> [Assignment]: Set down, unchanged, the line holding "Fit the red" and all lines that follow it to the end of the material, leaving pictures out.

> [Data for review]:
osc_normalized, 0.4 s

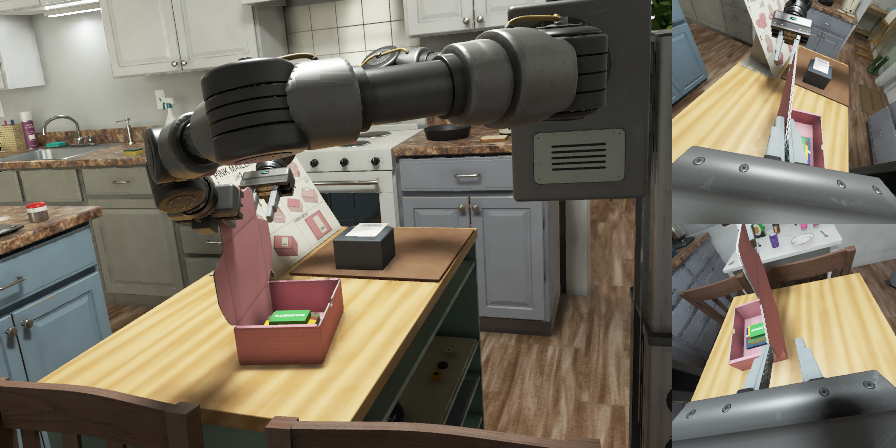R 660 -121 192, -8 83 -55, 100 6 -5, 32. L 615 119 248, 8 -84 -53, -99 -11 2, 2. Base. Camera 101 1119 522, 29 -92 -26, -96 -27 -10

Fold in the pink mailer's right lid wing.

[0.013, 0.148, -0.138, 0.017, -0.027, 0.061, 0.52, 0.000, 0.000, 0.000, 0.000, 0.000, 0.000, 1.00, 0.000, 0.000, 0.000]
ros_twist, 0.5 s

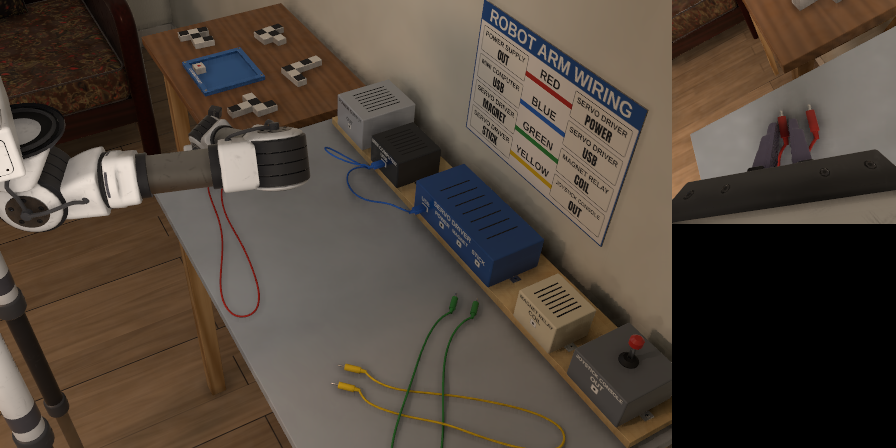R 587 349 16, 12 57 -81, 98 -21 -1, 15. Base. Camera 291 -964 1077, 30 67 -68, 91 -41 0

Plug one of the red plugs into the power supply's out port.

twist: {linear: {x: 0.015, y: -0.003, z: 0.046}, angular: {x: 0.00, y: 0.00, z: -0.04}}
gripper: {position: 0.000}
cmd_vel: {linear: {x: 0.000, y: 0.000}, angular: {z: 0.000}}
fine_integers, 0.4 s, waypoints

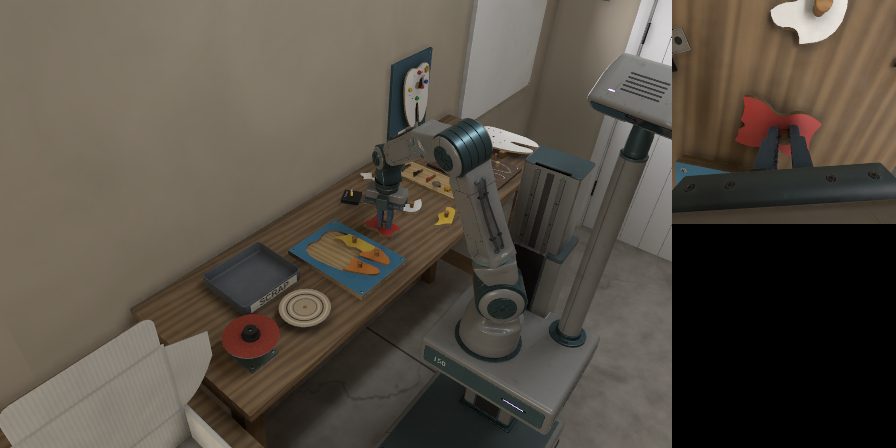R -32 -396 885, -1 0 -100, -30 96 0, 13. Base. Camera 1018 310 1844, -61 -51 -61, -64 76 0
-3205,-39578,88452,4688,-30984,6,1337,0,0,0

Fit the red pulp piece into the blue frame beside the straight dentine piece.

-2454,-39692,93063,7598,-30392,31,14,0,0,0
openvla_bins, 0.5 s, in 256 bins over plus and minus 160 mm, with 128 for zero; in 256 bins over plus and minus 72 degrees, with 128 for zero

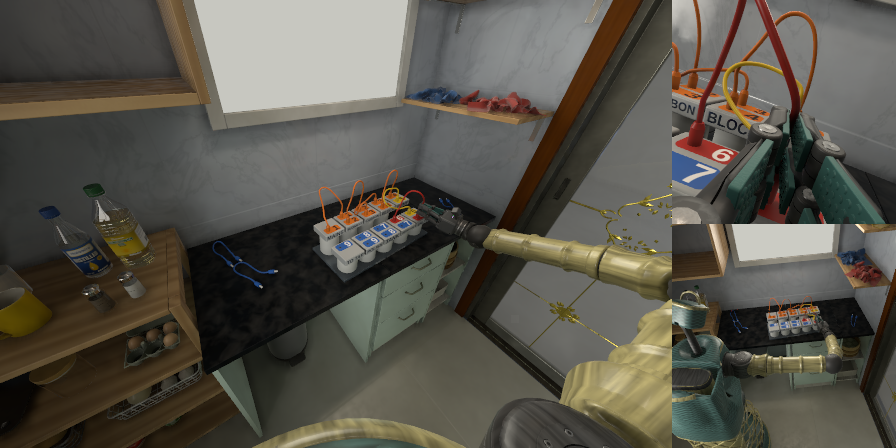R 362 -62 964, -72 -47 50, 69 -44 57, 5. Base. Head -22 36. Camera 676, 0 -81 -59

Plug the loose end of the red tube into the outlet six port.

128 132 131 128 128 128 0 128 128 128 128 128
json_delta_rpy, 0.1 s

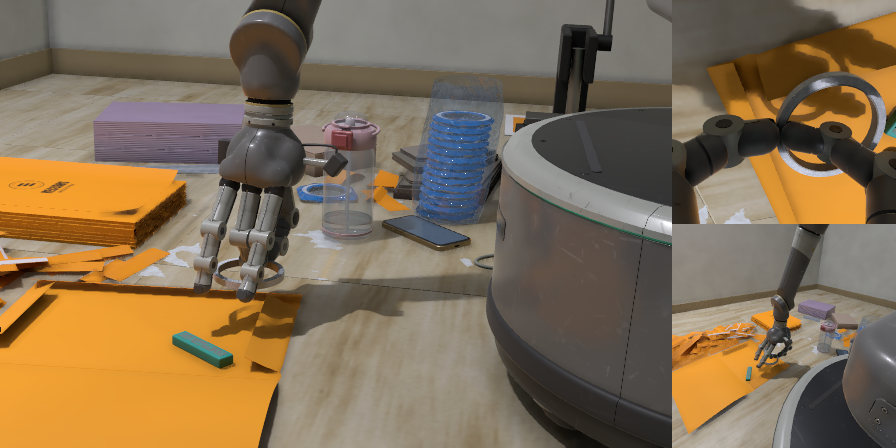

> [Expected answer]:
Fit the red pulp piece into the blue frame beside the straight dentine piece.

-2454,-39692,93063,7598,-30392,31,14,0,0,0
openvla_bins, 0.5 s, in 256 bins over plus and minus 160 mm, with 128 for zero; in 256 bins over plus and minus 72 degrees, with 128 for zero

R 362 -62 964, -72 -47 50, 69 -44 57, 5. Base. Head -22 36. Camera 676, 0 -81 -59

Plug the loose end of the red tube into the outlet six port.

128 132 131 128 128 128 0 128 128 128 128 128
json_delta_rpy, 0.1 s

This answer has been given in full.